Dans les cas examinés ci-dessus, les créanciers doivent mettre en balance le risque de devoir rembourser des montants perçus en trop sans cause valable (contrat nul) et celui d'obtenir l'exécution totale du contrat par jugement ou partielle par un accord amiable qui portera en général sur les montants déjà versés.

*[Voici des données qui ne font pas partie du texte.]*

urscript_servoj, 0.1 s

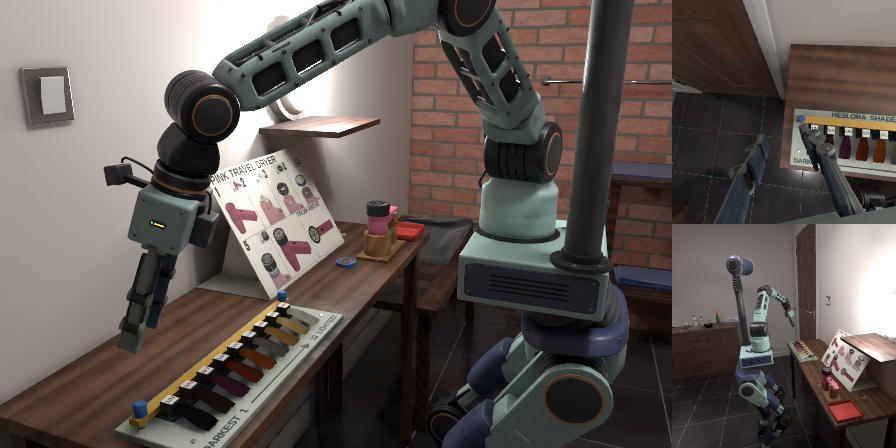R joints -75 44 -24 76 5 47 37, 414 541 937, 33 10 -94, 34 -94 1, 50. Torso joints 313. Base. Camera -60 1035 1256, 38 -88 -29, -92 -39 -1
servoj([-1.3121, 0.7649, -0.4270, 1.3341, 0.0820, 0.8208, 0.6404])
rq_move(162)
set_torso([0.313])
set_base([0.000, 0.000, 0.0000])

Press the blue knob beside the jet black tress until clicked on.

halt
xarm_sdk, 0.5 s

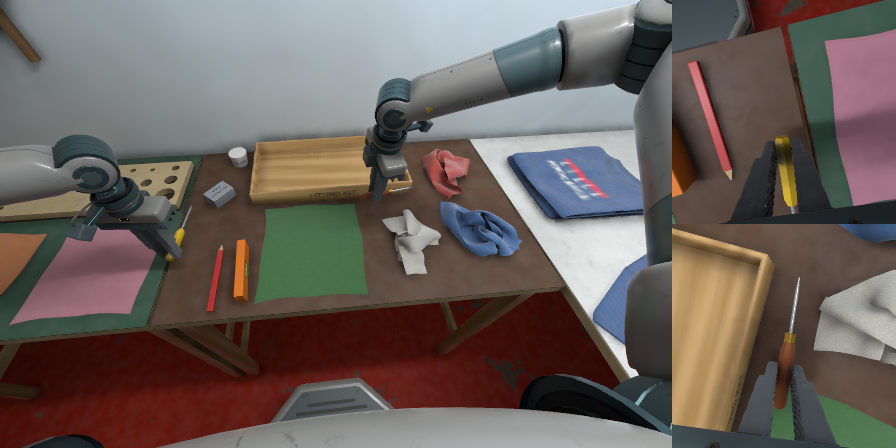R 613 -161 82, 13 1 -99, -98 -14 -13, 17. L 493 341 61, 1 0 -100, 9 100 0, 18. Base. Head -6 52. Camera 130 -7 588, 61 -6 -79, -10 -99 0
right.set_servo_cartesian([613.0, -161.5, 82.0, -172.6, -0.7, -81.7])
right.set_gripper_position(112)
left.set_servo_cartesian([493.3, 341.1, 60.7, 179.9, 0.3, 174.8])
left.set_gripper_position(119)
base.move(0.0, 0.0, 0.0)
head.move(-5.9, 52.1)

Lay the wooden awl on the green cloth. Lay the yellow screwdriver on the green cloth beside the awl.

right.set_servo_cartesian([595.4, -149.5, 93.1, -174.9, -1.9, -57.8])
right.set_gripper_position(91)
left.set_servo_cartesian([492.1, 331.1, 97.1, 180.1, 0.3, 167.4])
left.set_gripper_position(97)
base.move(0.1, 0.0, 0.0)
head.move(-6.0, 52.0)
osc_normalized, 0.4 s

Si les montants trop perçus sont peu élevés, le créancier ne risque pas de devoir les rembourser car le débiteur n'ouvrira pas action. Pour le débiteur, il s'agit d'estimer les chances de réussite et le coût d'une procédure et surtout celles d'arriver à s'opposer valablement à une poursuite qui serait entamée par le créancier. La grande inconnue dans beaucoup de cas reste l'estimation de la valeur et la dépréciation du bien.

La position de créancier est nettement plus avantageuse puisqu'il a, en général, déjà touché plus qu'il ne devait si l'on compare avec l'indemnité équitable pour l'utilisation du bien et qu'il lui suffit d'entamer des poursuites contre le débiteur pour exercer une pression sur lui. Il est évident que c'est le débiteur qui fera la plupart du temps les frais de l'accord amiable puisqu'en général les coûts d'une action judiciaire seront jugés prohibitifs.